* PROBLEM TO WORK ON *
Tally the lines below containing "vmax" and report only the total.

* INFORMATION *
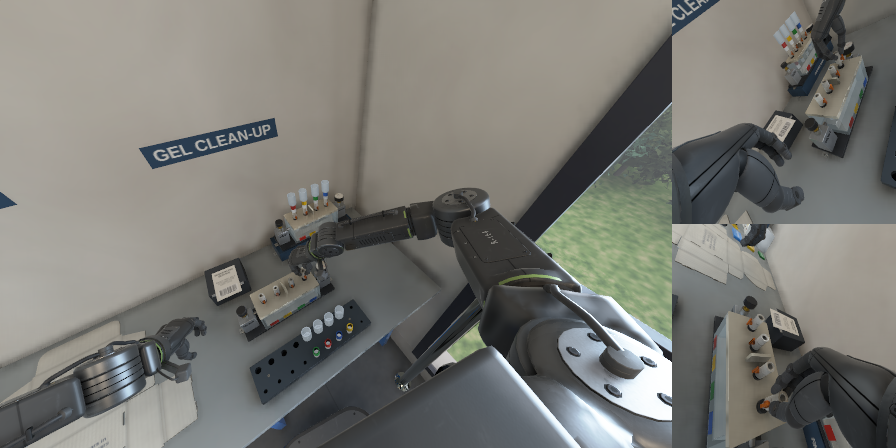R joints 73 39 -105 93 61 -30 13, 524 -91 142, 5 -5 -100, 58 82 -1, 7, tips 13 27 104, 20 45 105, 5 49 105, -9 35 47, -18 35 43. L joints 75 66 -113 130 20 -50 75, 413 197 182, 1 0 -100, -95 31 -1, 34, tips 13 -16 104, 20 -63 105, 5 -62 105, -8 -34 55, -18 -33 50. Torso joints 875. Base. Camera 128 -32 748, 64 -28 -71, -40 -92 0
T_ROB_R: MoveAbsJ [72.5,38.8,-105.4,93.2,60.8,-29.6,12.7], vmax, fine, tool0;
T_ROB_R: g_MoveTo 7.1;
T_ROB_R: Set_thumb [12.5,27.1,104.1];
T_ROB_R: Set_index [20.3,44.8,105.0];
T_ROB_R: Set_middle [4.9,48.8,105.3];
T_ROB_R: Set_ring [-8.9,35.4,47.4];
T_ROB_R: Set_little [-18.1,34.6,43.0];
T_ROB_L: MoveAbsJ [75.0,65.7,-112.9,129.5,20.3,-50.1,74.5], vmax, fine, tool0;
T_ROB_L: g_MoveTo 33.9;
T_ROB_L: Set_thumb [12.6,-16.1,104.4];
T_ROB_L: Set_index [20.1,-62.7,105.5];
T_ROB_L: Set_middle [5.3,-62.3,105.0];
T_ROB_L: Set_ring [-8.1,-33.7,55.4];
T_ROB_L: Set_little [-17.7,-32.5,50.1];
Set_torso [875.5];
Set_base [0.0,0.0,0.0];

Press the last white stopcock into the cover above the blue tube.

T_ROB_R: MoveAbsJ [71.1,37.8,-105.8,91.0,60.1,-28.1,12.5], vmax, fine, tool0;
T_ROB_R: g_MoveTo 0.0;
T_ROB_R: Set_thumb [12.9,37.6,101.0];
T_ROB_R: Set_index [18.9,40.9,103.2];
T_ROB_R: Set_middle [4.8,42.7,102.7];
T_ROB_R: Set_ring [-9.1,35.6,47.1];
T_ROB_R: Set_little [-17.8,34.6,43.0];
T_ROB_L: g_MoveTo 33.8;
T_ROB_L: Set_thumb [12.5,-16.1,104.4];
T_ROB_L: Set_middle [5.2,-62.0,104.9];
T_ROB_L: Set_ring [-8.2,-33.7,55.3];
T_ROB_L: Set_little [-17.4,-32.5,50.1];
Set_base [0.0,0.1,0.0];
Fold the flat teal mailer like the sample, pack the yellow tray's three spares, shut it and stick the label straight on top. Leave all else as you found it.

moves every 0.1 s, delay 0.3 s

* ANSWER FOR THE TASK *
3